We aligned on the scope for the first epic of the project to release. It was important for us as a team to understand what was reasonable for us to build and what our limitations were. With this first release, we focused on building out the remediation actions users could take and making the actions available on the UI. This would help us build the foundation for the experience of presenting ‘suggested actions’ we had designed in our design sprint.

Refine Designs

I refined the designs now that our scope was defined and mapped out the sad-paths and edge cases for the flow.

Task Flow of risk lifecycle

PLAN & BUILD

As I began planning the work with the engineering team, the team was still uncovering large amounts of work they would have to do. I collaborated with the team (product manager and engineers) to slice up the work up a little bit more to really focus on what we needed to solve for.

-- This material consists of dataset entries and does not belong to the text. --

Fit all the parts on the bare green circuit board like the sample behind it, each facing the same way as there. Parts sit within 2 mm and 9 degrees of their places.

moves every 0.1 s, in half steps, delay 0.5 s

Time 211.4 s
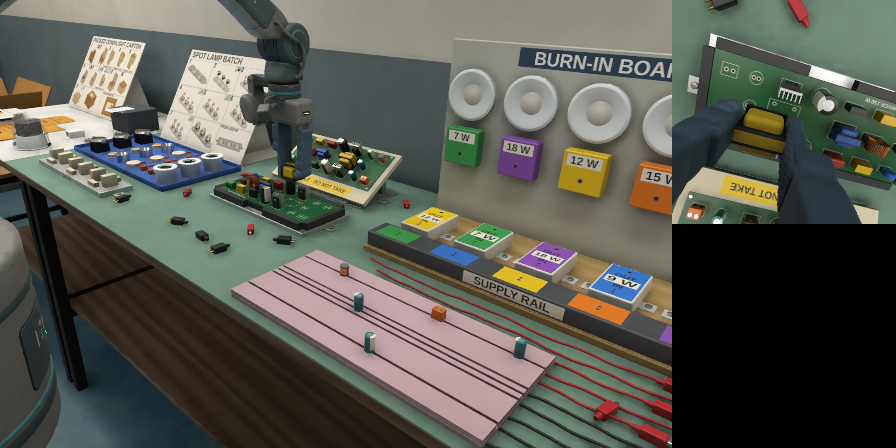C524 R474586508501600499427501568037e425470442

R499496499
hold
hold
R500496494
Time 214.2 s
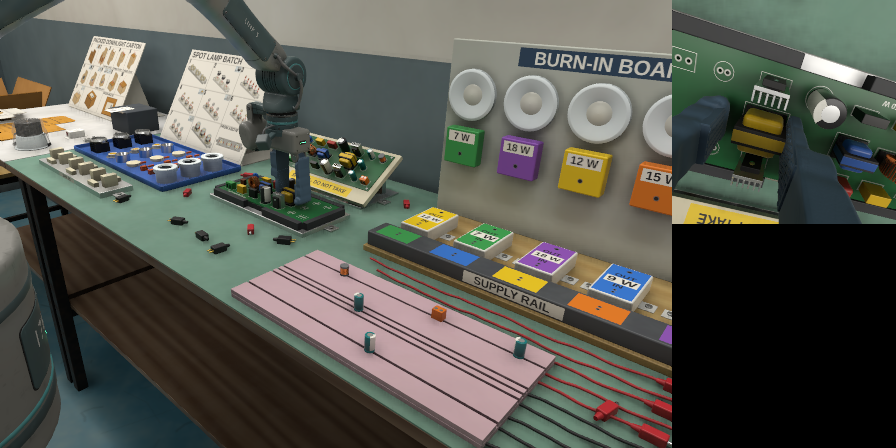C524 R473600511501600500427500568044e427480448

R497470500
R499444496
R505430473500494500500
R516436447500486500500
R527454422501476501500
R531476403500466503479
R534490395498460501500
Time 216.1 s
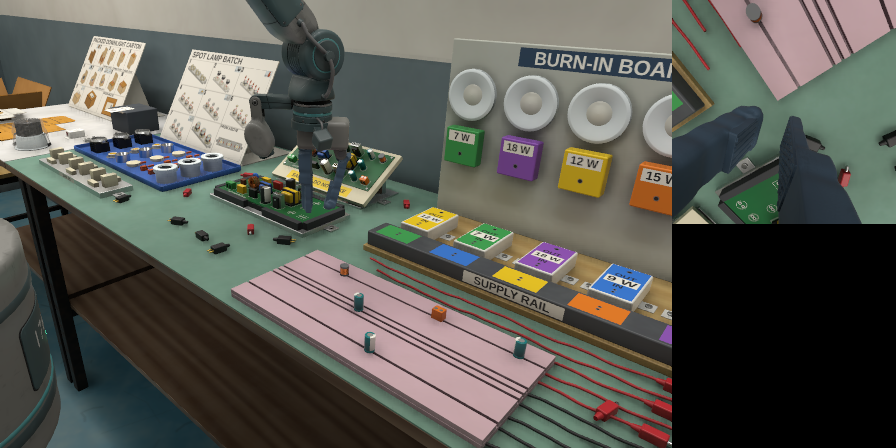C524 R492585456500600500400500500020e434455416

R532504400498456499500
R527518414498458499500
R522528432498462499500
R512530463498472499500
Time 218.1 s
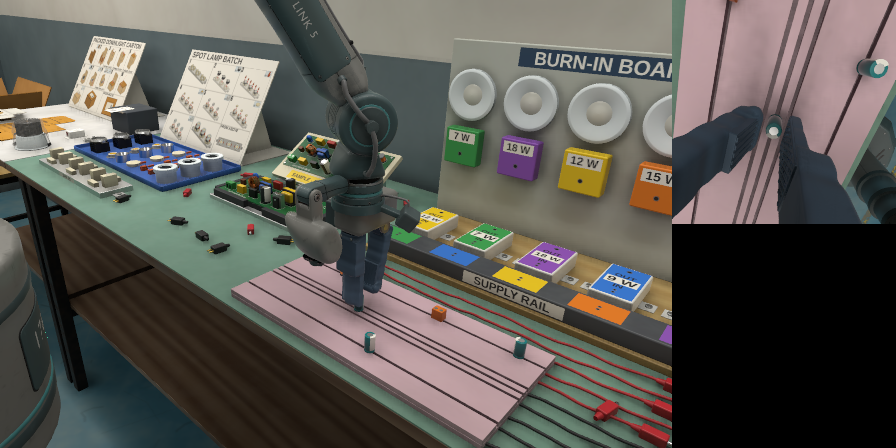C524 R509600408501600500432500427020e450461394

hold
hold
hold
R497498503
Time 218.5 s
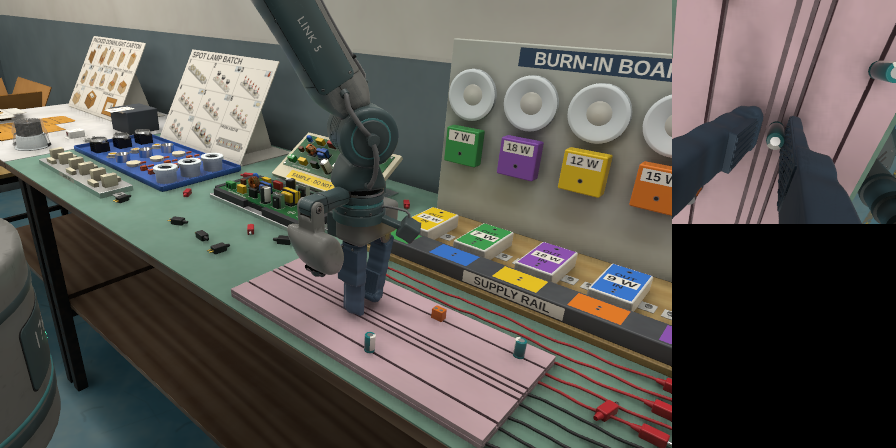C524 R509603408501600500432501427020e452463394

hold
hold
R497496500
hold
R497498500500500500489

To develop the user stories, I led the team through a user story mapping session to clearly identify what they needed from me or to understand. I then helped write out acceptance criteria and prepared design deliverables for the the team.

user story map
Our User Story Map we developed from planning sessions

THE RESULTS

bettercloud problem

Quick Action on a risk

Lessen the cognitive load on the user when choosing an action. Surface the right action a user needs to take in order to move the risk into ‘Secured’

bettercloud problem

Universal action properties across applications

Users can easily configure the action properties, regardless of type of asset or application selected.

bettercloud problem

Risk lifecycle

Allow users to audit their activity at all time by viewing status of a risk, and when it was moved into the Secured status.